Rice University’s custom hydrogel traps water-avoiding molecules for slow delivery.
A gap-toothed peptide created by bioengineers at Rice University may be an efficient way to deliver insoluble drugs to precise locations in the body.
Rice bioengineer Jeffrey Hartgerink and his students made a hydrogel of what they call “missing tooth” peptide nanofibers. Gaps in the fibers are designed to hold drug molecules that have hydrophobic—water-avoiding—properties.

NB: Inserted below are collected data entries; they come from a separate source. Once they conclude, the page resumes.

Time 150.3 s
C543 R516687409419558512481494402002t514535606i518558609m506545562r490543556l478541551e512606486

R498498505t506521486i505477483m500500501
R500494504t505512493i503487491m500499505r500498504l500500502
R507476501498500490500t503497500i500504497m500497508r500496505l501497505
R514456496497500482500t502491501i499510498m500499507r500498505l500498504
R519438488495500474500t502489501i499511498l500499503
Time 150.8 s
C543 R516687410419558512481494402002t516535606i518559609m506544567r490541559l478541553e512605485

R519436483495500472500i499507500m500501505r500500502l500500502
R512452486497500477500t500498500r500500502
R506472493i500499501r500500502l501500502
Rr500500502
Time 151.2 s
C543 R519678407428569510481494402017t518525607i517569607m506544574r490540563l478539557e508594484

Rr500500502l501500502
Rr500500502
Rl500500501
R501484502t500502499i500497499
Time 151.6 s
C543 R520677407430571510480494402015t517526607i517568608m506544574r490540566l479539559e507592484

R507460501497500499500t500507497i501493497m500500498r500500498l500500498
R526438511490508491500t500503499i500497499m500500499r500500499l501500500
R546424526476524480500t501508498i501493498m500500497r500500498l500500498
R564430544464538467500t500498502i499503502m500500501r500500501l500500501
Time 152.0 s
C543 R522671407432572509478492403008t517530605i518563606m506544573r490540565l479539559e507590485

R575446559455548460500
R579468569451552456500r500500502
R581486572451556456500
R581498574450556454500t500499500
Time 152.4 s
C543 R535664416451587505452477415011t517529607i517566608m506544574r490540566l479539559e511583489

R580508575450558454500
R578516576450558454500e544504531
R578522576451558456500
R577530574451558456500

The biodegradable gel can be injected where needed and releases the medication over time.
The material is the subject of a new paper in the American Chemical Society journal Biomacromolecules.
Hydrogels built of custom peptides are a specialty of Hartgerink’s lab, which has introduced variations in recent years for tissue growth and healing through the clotting powers of synthetic snake venom.
The new work by Hartgerink and Rice graduate students I-Che Li and Amanda Moore aims to administer drugs that tend to clump, which makes them difficult to deliver via the bloodstream.
“Hydrophilic (water-attracting) molecules frequently don’t need a delivery mechanism because you can inject them,” Hartgerink said. “They’re water-soluble, they go into the blood and they’re fine. But hydrophobic drugs are challenging to deliver. We load them into the interstices of these fibers, and they can be delivered wherever we inject the hydrogel.”
In the lab’s earlier hydrogels, proteins or small molecules are trapped in the gel created by the microscopic fibers. “Here, we’ve done something different: We modify the inside of the fibers,” he said. “We remove part of the internal portion of the fiber—that’s the missing tooth—and that’s a hydrophobic environment.”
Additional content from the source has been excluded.